The idea is to help women who don’t feel as though they have a lot of control over their lives, to give them a sense of control, said Tamra Ryan, CEO of the Women’s Bean Project.
“That was something she could very much relate to,” Ryan said. “She was driven by this idea that if she could teach the women by actually doing, that would give them the ability to change the trajectory of their lives.”
So with $500 out of her own pocket, Eyre bought beans for a skeleton crew to make 10-bean soup, Ryan said. Demand grew and so did the team. The 10-bean soup remains a best seller.
“The first time someone asked for a case of soup, which at the time was 12 units, she couldn’t believe anybody wanted that many,” Ryan said. “And today we ship in pallets, which is about 1,400 units.”
Even after she stepped down from her role with the Women’s Bean Project, Ryan said she remained amazed with each of Eyre’s visits.
“There were times when I’d watch her interact with the women and it made me wonder if she had the elements of what Mother Teresa had,” Ryan said. “When she was speaking with an individual women they were the only people in the room. It was connection beyond empathy. It was, ‘I want to hear your story and I want to feel who you are and what you care about and what your life is and where you are going.’ ”
“My guardian angel”
That’s a side of Josepha Eyre that Mariya Golovanich caught when she immigrated to the United States from Ukraine in 1998. It would be four years before Golovanich said her husband and two children could join her, but in that time, Eyre — who she met through church — took her in for months, helped her find work and more.

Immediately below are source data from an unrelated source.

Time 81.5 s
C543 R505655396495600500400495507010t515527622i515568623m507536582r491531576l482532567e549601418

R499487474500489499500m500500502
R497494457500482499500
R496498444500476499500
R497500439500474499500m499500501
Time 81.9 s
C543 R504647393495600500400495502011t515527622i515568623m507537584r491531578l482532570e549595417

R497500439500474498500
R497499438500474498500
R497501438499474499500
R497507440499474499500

“She really was my American mom,” Golovanich said. “I could come and talk to her about everything. I knew I would get the best, the most kind, the most understanding advice and attitudes ever.”

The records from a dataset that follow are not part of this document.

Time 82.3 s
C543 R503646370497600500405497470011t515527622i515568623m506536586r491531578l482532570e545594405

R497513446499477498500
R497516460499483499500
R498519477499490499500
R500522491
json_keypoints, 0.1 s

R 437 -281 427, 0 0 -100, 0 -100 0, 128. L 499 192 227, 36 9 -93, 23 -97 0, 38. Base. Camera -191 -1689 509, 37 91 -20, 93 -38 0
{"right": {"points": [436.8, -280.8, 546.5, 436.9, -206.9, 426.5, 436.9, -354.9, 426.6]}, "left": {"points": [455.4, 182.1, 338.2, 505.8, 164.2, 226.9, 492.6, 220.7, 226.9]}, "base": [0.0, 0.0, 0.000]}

Once while Eyre was healing from a hip replacement surgery, Golovanich said she helped carry her groceries inside and refused to take money for the assistance.
So Eyre opened a bank account for each of Golovanich’s children, and by the time they arrived in the United States there was more than $200 waiting for each of them, Golovanich said.
“She was always like my guardian angel in every aspect of this American life,” she said.
The two bonded over their European upbringings and challenges as immigrants, and Eyre extended that empathy toward most everyone she knew, Golovanich said.
“She never lost that touch and that feeling toward poor people, toward people,” she said.
If Eyre wanted a single idea shared, Christina Eyre said, it would probably be “that you don’t have to be great or important or a famous person to change the world.”
“If you can look around, you can be inspired by the situation or the challenges other people face and turn that into an expression of love and commitment and dedication to your fellow human beings,” she added.